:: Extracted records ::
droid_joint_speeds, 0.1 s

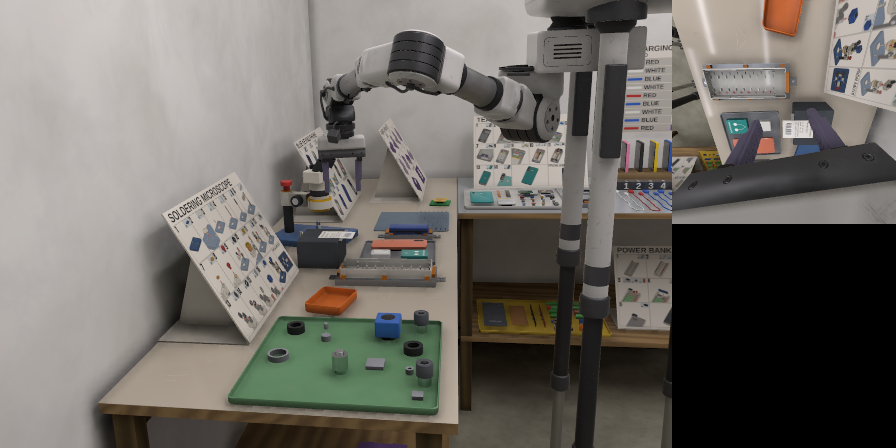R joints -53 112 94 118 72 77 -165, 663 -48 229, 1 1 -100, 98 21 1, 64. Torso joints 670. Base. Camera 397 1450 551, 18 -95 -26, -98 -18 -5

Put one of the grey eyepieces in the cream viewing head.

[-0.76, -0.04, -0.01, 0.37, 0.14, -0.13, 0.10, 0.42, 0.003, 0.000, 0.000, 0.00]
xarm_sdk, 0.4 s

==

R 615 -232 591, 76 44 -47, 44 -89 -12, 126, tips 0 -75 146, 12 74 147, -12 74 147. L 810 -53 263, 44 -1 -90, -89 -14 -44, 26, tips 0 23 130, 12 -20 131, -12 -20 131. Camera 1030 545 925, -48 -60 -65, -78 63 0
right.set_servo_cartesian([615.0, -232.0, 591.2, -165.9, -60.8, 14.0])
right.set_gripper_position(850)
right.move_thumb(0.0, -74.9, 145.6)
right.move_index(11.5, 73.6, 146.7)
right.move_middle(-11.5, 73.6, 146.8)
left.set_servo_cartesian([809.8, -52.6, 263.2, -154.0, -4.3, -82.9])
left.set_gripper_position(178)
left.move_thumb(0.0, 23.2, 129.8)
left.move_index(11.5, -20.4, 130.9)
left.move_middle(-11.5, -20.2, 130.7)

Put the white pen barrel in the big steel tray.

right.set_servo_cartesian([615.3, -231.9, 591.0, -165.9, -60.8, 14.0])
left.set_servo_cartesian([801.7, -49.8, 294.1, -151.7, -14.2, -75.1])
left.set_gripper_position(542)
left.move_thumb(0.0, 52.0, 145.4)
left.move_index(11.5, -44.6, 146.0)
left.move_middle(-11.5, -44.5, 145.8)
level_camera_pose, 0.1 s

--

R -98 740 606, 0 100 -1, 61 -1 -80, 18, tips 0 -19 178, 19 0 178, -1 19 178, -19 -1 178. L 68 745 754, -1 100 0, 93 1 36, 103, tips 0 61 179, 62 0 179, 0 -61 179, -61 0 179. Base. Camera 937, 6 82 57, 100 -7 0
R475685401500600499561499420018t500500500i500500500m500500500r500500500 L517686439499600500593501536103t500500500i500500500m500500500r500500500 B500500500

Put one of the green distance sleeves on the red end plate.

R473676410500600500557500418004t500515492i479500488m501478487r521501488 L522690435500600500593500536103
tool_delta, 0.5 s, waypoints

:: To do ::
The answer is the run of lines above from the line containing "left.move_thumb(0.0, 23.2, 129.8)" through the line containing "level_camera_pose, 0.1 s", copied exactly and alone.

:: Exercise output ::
left.move_thumb(0.0, 23.2, 129.8)
left.move_index(11.5, -20.4, 130.9)
left.move_middle(-11.5, -20.2, 130.7)

Put the white pen barrel in the big steel tray.

right.set_servo_cartesian([615.3, -231.9, 591.0, -165.9, -60.8, 14.0])
left.set_servo_cartesian([801.7, -49.8, 294.1, -151.7, -14.2, -75.1])
left.set_gripper_position(542)
left.move_thumb(0.0, 52.0, 145.4)
left.move_index(11.5, -44.6, 146.0)
left.move_middle(-11.5, -44.5, 145.8)
level_camera_pose, 0.1 s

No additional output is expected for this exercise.